Click here to be kept informed of our new Tutorials.


This free tutorial is a sample from the book Beginning Perl.


Substitution

Now we know all about matching text, substitution is very easy. Why? Because all of the clever things are in the 'search' part, rather than the 'replace': all the character classes, quantifiers and so on only make sense when matching. You can't substitute, say, a word with any number of digits. So, all we need to do is take the 'old' text, Our match, and tell perl what we want to replace it with. This we do with the s/// operator.

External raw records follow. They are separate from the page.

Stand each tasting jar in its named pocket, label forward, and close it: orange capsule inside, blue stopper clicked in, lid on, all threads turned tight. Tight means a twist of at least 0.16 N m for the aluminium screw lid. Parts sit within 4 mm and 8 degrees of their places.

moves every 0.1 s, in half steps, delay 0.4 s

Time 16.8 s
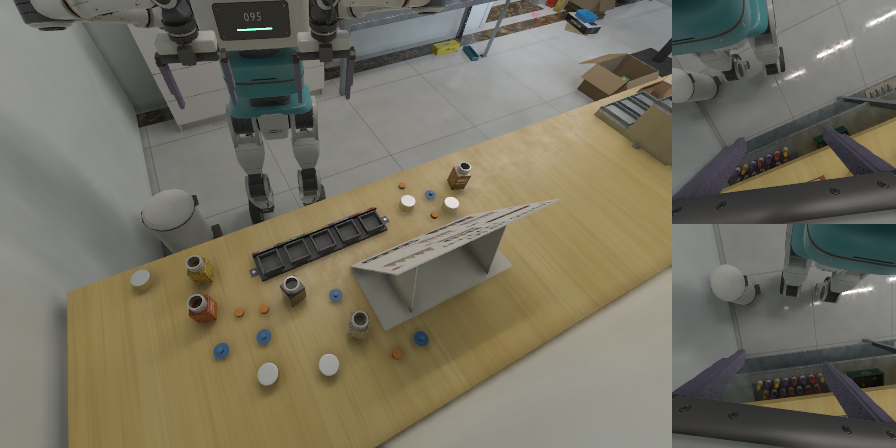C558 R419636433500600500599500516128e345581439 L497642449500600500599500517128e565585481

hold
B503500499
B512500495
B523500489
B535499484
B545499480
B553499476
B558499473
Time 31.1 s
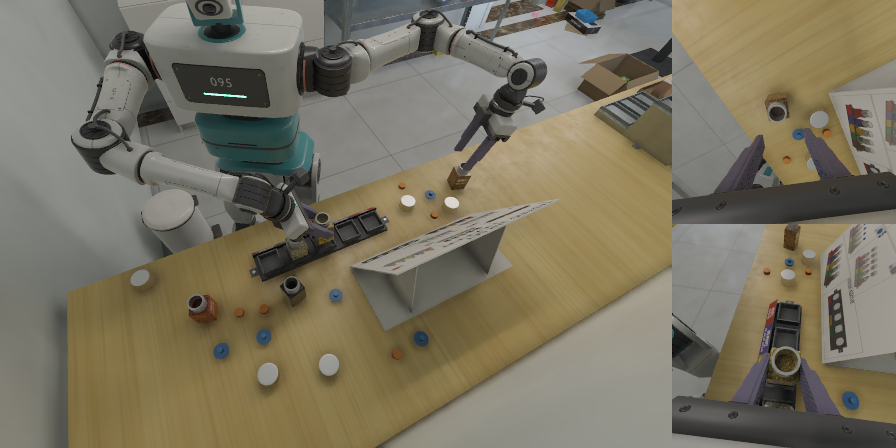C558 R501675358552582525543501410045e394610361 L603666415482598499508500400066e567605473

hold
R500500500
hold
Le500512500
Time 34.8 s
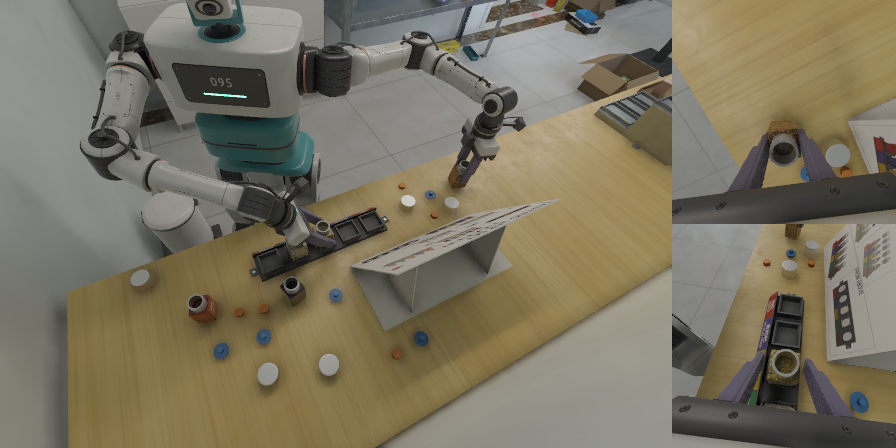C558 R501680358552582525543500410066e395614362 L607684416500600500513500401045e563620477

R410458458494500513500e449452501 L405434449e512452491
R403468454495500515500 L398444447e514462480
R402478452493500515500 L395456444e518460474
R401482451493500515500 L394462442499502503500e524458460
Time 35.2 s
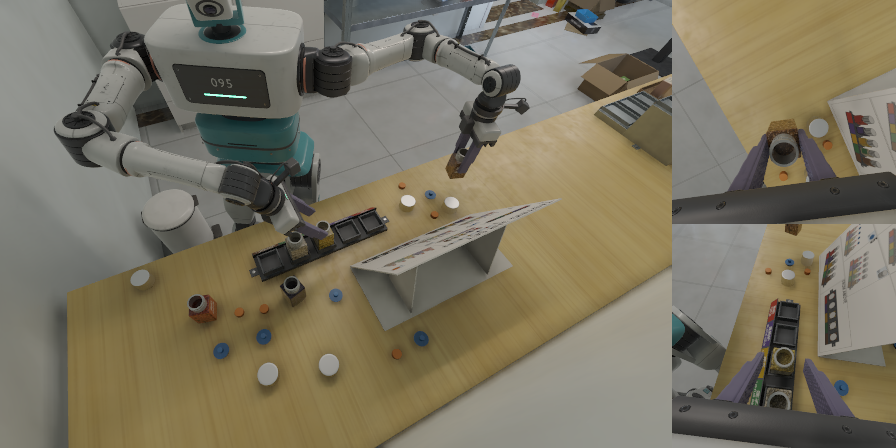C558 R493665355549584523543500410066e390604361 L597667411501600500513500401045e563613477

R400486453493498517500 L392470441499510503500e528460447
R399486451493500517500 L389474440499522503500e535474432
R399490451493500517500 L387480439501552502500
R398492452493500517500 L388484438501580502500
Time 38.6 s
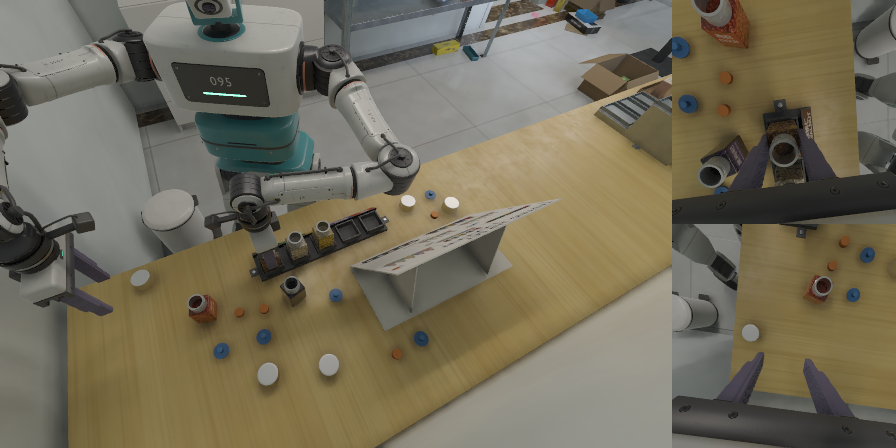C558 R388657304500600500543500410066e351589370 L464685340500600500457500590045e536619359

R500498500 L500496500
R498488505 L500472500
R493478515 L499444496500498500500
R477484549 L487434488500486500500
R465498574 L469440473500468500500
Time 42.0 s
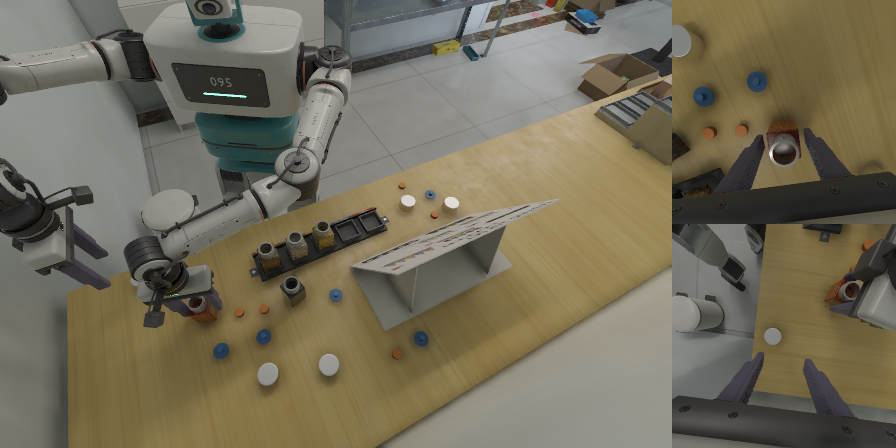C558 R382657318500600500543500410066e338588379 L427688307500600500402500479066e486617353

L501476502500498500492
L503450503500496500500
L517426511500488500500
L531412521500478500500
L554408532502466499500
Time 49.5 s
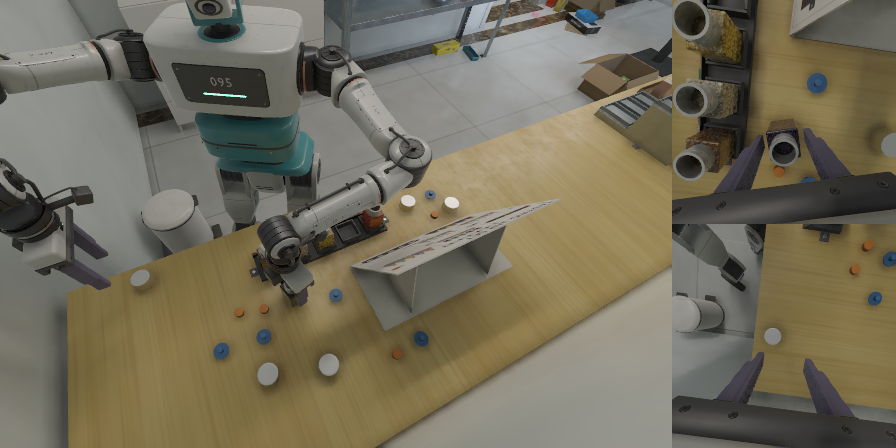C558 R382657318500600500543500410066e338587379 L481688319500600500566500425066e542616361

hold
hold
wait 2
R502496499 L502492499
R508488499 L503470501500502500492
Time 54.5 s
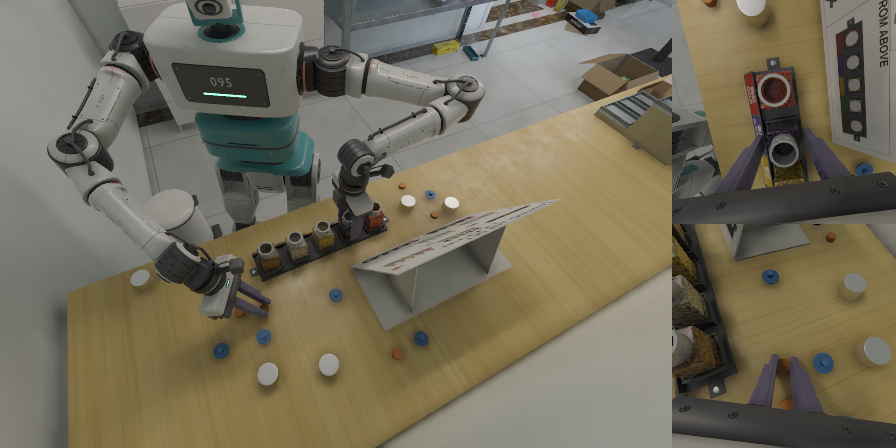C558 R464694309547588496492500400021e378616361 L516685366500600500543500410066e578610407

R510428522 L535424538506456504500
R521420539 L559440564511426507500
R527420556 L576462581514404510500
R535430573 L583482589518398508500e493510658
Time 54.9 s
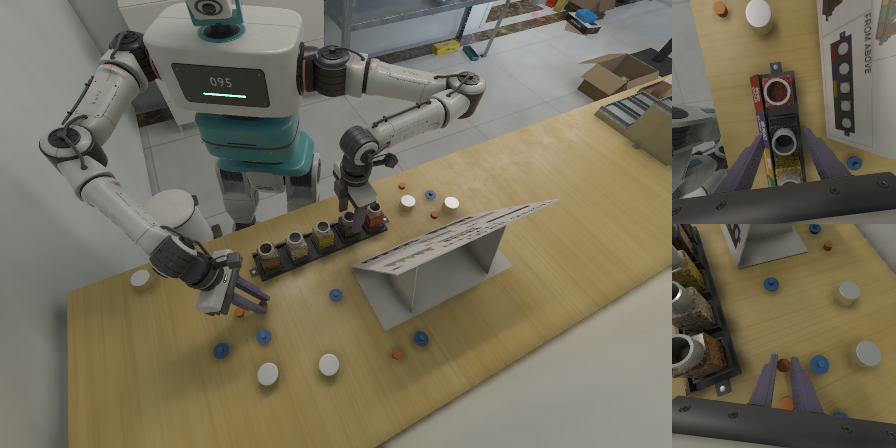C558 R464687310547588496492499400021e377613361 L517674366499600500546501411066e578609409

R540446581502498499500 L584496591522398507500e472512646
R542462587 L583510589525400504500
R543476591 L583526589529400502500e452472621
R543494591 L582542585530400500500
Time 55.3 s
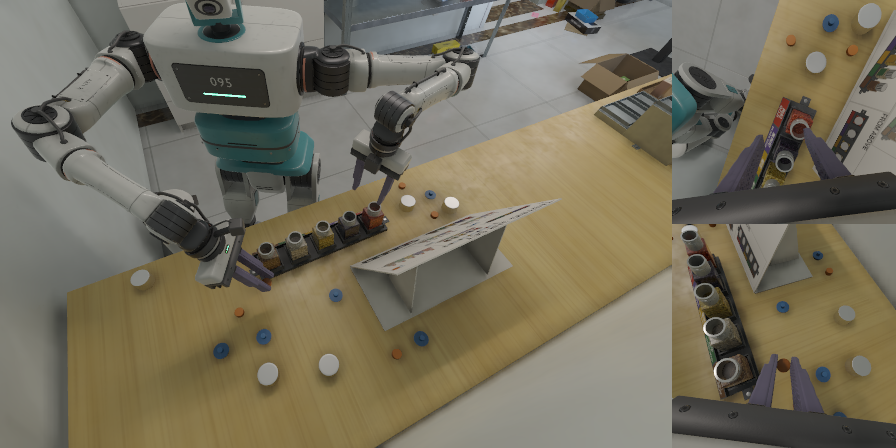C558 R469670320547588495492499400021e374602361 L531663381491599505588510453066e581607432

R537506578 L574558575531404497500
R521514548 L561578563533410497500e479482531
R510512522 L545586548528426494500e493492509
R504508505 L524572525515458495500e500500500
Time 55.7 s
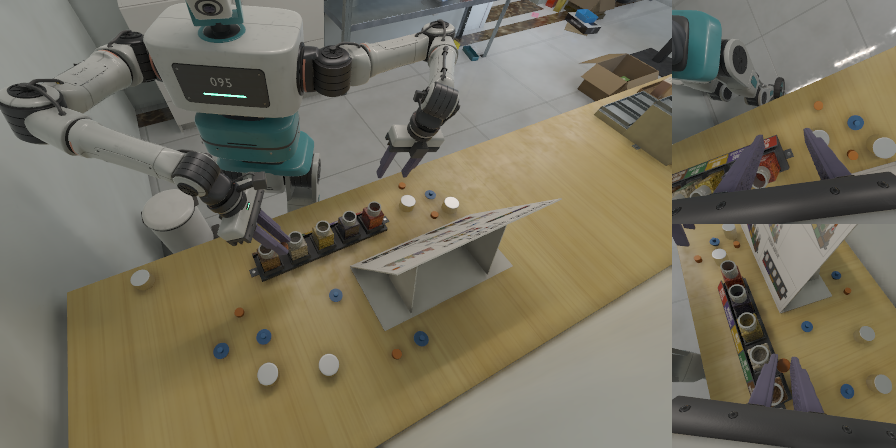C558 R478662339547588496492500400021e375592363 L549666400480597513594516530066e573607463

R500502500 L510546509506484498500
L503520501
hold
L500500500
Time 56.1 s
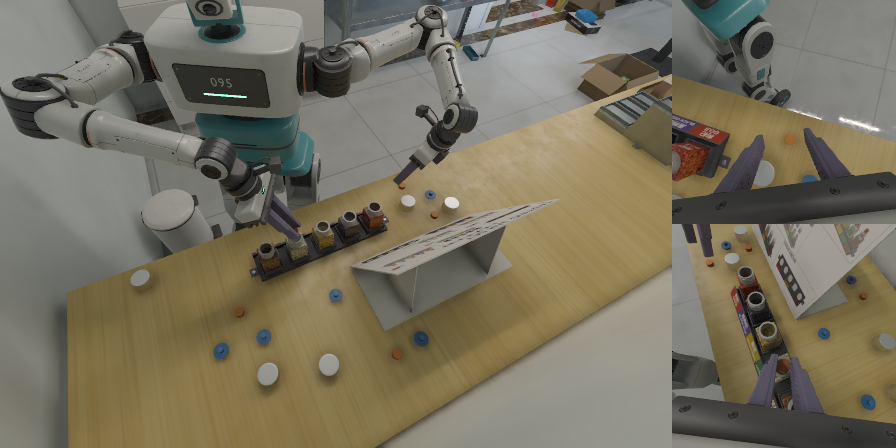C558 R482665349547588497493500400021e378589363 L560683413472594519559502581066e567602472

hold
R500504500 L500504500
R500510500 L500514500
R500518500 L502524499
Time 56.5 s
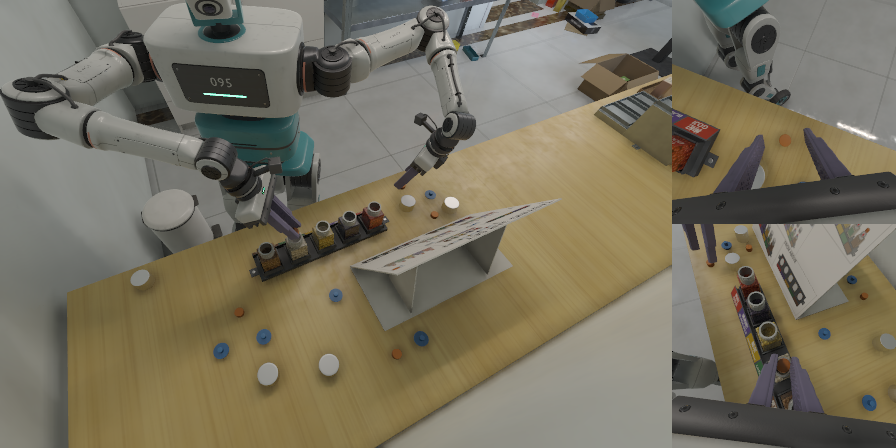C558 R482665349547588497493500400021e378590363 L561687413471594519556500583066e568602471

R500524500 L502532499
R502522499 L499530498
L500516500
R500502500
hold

The s is for 'substitute' - between the first two slashes, we put our regular expression as before. Before the final slash, we put our text replacement. Just as with matching, we can use the =~ operator to apply it to a certain string. If this is not given, it applies to the default variable $_ :

#!/usr/bin/perl
# subst1.plx
use warnings;
use strict;
$_ = "Awake! Awake! Fear, Fire, Foes! Awake! Fire, Foes! Awake!";
# Tolkien, Lord of the Rings
s/Foes/Flee/;
print $_,"\n"; 

>perl subst1.plx
Awake! Awake! Fear, Fire, Flee! Awake! Fire, Foes! Awake!
>

Here we have substituted the first occurrence of 'Foes' with the word 'Flee'. Had we wanted to change every occurrence, we would have needed to use another modifier. Just as the /i modifier for matching case-insensitively, the /g modifier on a substitution acts globally:

#!/usr/bin/perl# subst1.plxuse warnings;use strict;
$_ = "Awake! Awake! Fear, Fire, Foes! Awake! Fire, 
Foes! Awake!";# Tolkien, Lord of the Rings 

s/Foes/Flee/g; 
print $_,"\n"; 

> perl subst1.plx
Awake! Awake! Fear, Fire, Flee! Awake! Fire, Flee! Awake!
>

Like the left-hand side of the substitution, the right-hand side also works like a double-quoted string and is thus subject to variable interpolation. One useful thing, though, is that we can use the backreference variables we collected during the match on the right hand side. So, for instance, to swap the first two words in a string, we would say something like this:

#!/usr/bin/perl
# subst2.plx
use warnings;
use strict;
$_ = "there are two major products that come out of Berkeley: 
LSD and UNIX";
# Jeremy Anderson
s/(\w+)\s+(\w+)/$2 $1/;
print $_, "?\n"; 

>perl subst2.plx 
are there two major products that come out of Berkeley: LSD and UNIX?
>

What would happen if we tried doing that globally? Well, let's do it and see:

#!/usr/bin/perl# subst2.plxuse warnings;use strict;
$_ = "there are two major products that come out of Berkeley: 
LSD and UNIX";# Jeremy Anderson 

s/(\w+)\s+(\w+)/$2 $1/g; 
print $_, "?\n"; 

>perl subst2.plx
are there major two that products out come Berkeley of: and LSD UNIX?
>

Here, every word in a pair is swapped with its neighbor. When processing a global match, perl always starts where the previous match left off.

Changing Delimiters

You may have noticed that // and s/// looks like q// and qq// . Well, just like q// and qq// , we can change the delimiters when matching and substituting to increase the readability of our regular expressions. The same rules apply: Any non-word character can be the delimiter, and paired delimiters such as <> , () , {}, and [] may be used - with two provisos.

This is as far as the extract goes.